Although there may be variations on the installation procedure of CFRP liners, depending on the manufacturer, the installation process in general follows the following sequence:

  1. Prep Work: The pipe surface to be covered by the CFRP must be clean and relatively smooth and thus sandblasting and concrete patching and/or grinding may be required. Also large cracks must be epoxy injected to avoid humidity intrusion. Sealing compounds are usually applied on the bottom half of the pipe to prevent excessive absorption of epoxy saturating resins into the concrete.
  2. Installation of CFRP Liner: This can be done using a wet or dry layup.

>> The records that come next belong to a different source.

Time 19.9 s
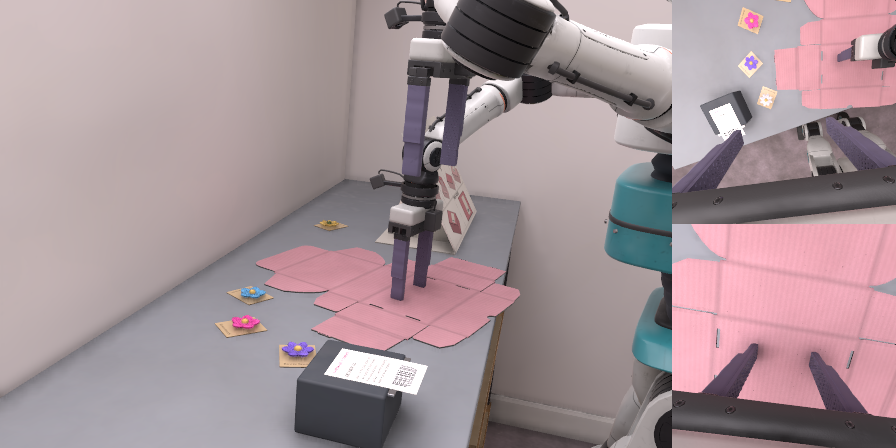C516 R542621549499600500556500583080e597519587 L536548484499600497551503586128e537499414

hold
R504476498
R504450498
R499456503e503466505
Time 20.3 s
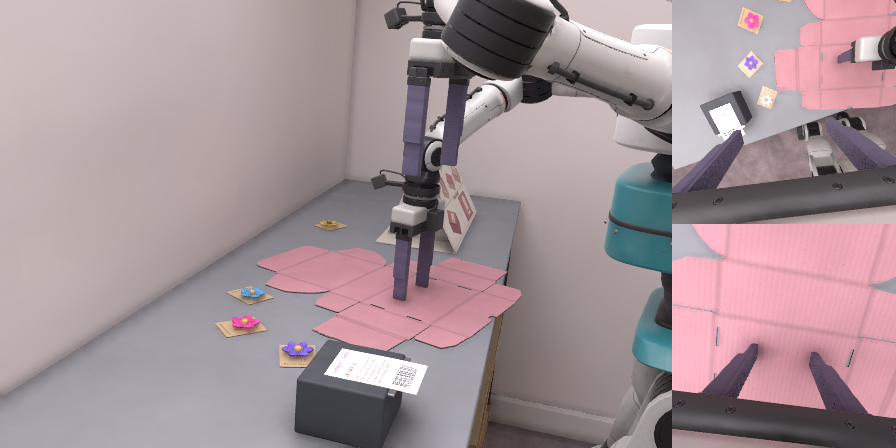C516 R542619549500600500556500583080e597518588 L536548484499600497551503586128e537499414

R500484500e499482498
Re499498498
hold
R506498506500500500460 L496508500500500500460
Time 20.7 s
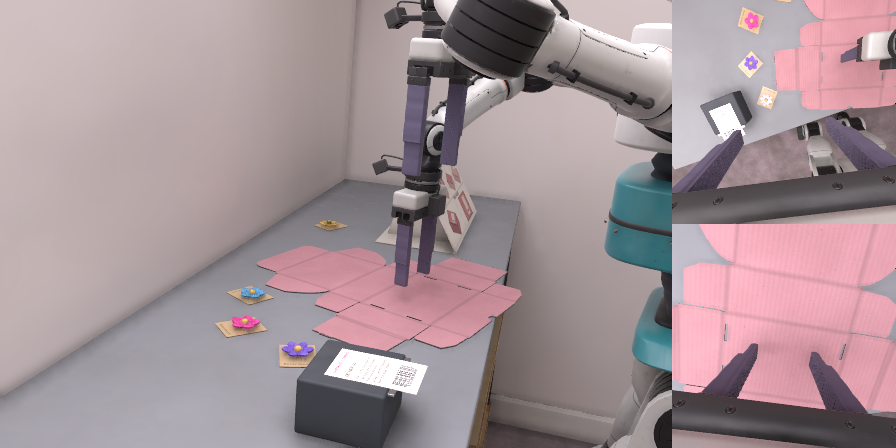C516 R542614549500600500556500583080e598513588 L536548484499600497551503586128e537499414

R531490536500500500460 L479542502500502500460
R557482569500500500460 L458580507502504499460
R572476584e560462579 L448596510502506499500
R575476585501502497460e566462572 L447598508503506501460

In the dry layup option, the CFRP liner is applied unsaturated over the previously tack coated top half surface of the pipe. The tack coat seals the top portion of the pipe and holds the CFRP in place while epoxy saturation is done using rollers. The bottom half of the pipe is usually not tack coated, since it is sealed during the prep work phase and the CFRP is held in place by the relative tackiness of the epoxy saturating resin and by gravity (the CFRP becomes heavier when saturated). In the wet layup option, the main difference is that CFRP is saturated before applying it to the pipe surface.
  3. Installation of Top Coat: This is done if very aggressive chemicals that can damage the epoxy or the CFRP fabric are present in the air or sewage flow.


Equipment lowered through an existing manhole as the lining process begins.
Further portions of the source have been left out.